Wondering if this is an issue people deal with or if I'm complicating something unnecessarily. If I make a series of calls like the following during shader compilation / linking:

glBindAttribLocation(program, 0, "position");
glBindAttribLocation(program, 1, "normal");
glBindAttribLocation(program, 2, "color");

and I later have a vertex array that only contains position and color, I sort of expected the following to work:

glVertexAttribPointer(0, ...); // assume I've proven that all other parameters are valid
glVertexAttribPointer(2, ...);

However it doesn't. My triangles are rendered in the correct positions but their color is a solid red (when it should be a gradient). Binding color to attrib location 1 instead of 2 obviously solves the problem, but I was expecting that the first parameter to glVertexAttribPointer was just a logical relation to the index we previously bound to that attribute in the shader we're using -- not something that actually mandated the ordering of our data in memory (which I thought was the purpose of our attribute 'offset').


The motivation behind this sounds simple to me: I want to be able to define a standard ordering for all attributes and bind them to every shader during compilation. Is it really assumed that you always put your attributes in the same order in memory? If so, what's the point of specifying an offset to glVertexAttribPointer? I've seen suggestions on various sites and forums (including this one) that suggest you should explicitly set the order of all of your attributes. I just don't see how that would work in the case that you have some shaders that know about, say, Position and Normal while others only know about Position and Color.


Am I missing something? Is there a simpler solution?

How much thought to put into terrain gen for specific use case.

01 November 2012 - 01:03 AM

So this is more about terrain complexity than anything else. Basically I'm working on a prototype simcity like game, and I'm trying to work out exactly how I want terrain to behave before I get too far so I don't have to deal with it later when other things rely on it. Right now I'm doing my generation using noise functions and heightmaps the traditional way with one vertex per pixel. At the moment what has me most confused is the complexity of the terrain. At what point on modern hardware should I be worried about simplifying these meshes? For instance, is it acceptable to have a 1024x1024 vertex mesh that is in a VBO for use as the base terrain? Or should I be looking at methods of terrain simplification?
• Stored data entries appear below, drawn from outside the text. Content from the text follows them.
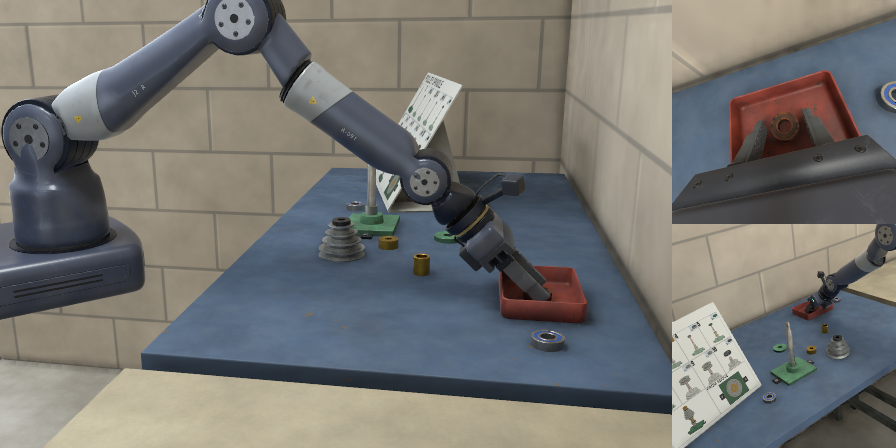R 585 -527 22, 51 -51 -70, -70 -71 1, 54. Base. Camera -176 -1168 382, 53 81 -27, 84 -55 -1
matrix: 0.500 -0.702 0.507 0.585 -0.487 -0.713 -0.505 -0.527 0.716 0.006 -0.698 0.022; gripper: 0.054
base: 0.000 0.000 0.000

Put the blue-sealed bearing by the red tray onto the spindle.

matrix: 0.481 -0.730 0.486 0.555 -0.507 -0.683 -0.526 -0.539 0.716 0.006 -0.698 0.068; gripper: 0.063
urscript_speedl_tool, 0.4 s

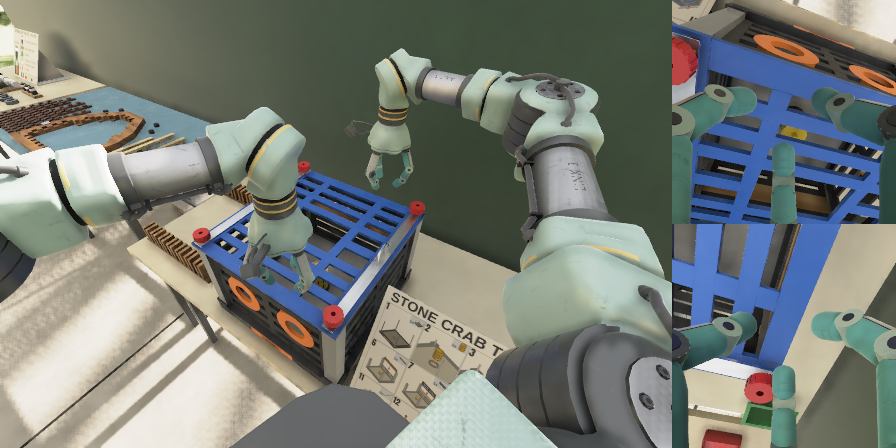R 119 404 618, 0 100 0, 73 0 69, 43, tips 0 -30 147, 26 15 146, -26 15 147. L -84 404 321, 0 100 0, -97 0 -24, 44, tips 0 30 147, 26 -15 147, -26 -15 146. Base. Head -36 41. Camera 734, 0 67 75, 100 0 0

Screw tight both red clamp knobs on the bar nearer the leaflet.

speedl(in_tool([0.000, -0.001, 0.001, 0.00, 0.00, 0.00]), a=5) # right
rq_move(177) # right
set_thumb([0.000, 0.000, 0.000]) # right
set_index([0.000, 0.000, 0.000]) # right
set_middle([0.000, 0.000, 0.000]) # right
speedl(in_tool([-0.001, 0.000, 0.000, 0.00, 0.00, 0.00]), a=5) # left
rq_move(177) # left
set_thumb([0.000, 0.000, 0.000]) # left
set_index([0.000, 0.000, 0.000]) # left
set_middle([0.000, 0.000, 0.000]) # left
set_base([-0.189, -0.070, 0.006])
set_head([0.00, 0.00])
I've been toying with a terrain simplifying routine based on http://www.gamasutra.com/view/feature/131841/continuous_lod_terrain_meshing_.php but at the moment the result is really ugly because I haven't written any of the code for actually stitching the terrain back together afterward. Before I got into that, I wanted to make sure what I was doing was worth my time. I know I could just keep going with my 1024x1024 vertex mesh and wait until it's actually a problem before simplifying, but I feel like this is something that I'll regret not figuring out sooner rather than later. Another big factor in this decision is that I'd like to be able to modify the terrain at runtime with mininal effort (i.e. not sending the entire mesh every frame that it's been changed ideally), but I'm not sure how that's typically done alongside mesh simplification.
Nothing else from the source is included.